The Authority has used the economic modelling discussed in Chapter 10 and Appendix C to estimate emissions. The medium scenario represents the best estimate of global and national economic activity. It therefore provides the best estimate of emissions, and has been used as the basis for calculating caps. Other scenarios have been used to test whether the resulting caps are robust across a range of possible future carbon market conditions. The Authority will monitor new emissions data and projections, and the implications for this analysis, and reflect relevant developments in its Final Report.
14.3.1 Whole-of-economy emissions during the fixed-price period
The Authority must estimate the whole-of-economy emissions that are likely to occur under the fixed-price period, since none of these emissions are covered by the caps. These emissions are subtracted from emissions available for caps. Based on the modelling, the Authority estimates fixed-price emissions to be 1 784 Mt CO2-e.
14.3.2 Uncovered emissions during the flexible-price period
The Authority must estimate the emissions from sources not covered by the carbon pricing mechanism. As illustrated in Table 14.1, some uncovered emissions do not face a carbon price at all; others face the equivalent carbon price.
The proposed treatment of these emissions in calculating caps is discussed below.
Emissions that do not face a carbon price
As set out in Table 14.1, a number of sectors do not face a carbon price. The Authority has made a best estimate of emissions from these sectors, then added estimated CFI credits and ‘below threshold’ emissions.

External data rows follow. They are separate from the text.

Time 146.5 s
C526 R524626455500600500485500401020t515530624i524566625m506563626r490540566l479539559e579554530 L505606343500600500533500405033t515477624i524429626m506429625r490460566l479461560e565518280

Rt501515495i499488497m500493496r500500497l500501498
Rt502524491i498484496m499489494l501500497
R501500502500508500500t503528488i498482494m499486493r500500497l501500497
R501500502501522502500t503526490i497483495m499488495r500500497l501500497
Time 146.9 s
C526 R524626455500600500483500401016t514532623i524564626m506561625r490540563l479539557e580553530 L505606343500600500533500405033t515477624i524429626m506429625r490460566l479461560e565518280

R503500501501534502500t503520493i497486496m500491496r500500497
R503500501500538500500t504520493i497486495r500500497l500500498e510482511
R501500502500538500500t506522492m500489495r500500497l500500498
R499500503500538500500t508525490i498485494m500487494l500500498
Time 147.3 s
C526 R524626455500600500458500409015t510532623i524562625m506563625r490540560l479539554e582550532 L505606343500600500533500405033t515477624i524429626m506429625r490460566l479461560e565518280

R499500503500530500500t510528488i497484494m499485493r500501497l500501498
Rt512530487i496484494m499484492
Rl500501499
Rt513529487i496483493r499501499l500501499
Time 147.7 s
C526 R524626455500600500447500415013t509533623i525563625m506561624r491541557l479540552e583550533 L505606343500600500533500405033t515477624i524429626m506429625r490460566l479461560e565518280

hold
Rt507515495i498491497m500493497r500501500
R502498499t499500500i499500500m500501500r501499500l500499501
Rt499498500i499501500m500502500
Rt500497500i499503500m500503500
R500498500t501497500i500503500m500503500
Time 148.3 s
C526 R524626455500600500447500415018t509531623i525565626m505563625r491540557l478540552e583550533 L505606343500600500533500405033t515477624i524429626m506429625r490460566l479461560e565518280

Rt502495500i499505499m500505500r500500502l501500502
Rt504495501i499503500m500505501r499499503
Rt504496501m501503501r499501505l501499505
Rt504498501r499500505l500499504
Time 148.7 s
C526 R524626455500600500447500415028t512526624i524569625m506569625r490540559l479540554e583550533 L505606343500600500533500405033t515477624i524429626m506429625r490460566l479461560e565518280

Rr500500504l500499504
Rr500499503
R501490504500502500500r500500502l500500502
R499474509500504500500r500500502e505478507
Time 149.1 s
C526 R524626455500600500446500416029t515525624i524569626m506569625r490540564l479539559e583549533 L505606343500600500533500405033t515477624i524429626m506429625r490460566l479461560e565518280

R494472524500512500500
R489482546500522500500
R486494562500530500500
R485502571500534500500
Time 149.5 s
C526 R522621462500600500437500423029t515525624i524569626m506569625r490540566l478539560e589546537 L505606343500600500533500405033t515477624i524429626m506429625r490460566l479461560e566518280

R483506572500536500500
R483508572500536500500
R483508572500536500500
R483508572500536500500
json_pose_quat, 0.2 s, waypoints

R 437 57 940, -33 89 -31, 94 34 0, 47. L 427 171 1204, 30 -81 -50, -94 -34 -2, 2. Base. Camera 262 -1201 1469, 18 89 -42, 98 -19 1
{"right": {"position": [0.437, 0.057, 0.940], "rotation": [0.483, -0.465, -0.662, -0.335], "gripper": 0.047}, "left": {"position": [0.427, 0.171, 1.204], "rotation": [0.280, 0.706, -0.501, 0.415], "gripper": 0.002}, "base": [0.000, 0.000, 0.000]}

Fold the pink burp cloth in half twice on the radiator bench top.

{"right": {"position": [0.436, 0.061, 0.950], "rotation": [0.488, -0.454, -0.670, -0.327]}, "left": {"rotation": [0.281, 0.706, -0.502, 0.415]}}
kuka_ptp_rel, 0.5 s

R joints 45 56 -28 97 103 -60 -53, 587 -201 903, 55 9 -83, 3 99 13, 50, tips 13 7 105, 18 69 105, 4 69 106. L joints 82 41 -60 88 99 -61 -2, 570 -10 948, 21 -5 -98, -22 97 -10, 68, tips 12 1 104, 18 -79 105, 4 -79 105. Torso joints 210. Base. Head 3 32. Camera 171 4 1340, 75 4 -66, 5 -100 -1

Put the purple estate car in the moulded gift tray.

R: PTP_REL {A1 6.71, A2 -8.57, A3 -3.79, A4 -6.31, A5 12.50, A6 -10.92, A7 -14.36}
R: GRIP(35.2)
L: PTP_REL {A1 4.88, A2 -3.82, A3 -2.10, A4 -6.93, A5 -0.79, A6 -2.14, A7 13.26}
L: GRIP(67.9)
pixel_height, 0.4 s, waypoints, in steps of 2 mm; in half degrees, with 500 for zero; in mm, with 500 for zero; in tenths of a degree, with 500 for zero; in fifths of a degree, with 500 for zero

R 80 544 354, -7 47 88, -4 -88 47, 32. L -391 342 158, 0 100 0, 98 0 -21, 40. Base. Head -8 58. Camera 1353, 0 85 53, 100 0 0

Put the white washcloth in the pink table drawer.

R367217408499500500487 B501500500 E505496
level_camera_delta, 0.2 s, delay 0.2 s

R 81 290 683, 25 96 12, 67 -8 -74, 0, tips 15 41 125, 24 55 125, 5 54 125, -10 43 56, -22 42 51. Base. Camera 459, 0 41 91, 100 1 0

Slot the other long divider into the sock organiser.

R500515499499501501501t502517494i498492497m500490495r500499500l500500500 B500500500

- The CFI is a carbon offset scheme. CFI projects reduce uncovered emissions, but allow for an equivalent increase in covered emissions through the generation and use of ACCUs. To avoid double counting, the Authority needs to add the credited emissions reductions back to uncovered emissions.
- Facilities in sectors covered by the carbon pricing mechanism that emit less than the 25 kt CO2-e threshold do not face a liability; these are referred to as ‘below threshold’ emissions and fall outside the caps. Below threshold emissions are difficult to estimate because many of those facilities are not required to report their emissions. The Authority has estimated below threshold emission by comparing covered emissions estimated from the national inventory with emissions that are liable under the carbon pricing mechanism.
Emissions subject to an equivalent carbon price
As set out in Table 14.1, some liquid fuel use for the transport sector and synthetic greenhouse gases are subject to the equivalent carbon price. The Authority has made a best estimate of emissions from these sectors, deducting estimated ‘opt-in’ emissions.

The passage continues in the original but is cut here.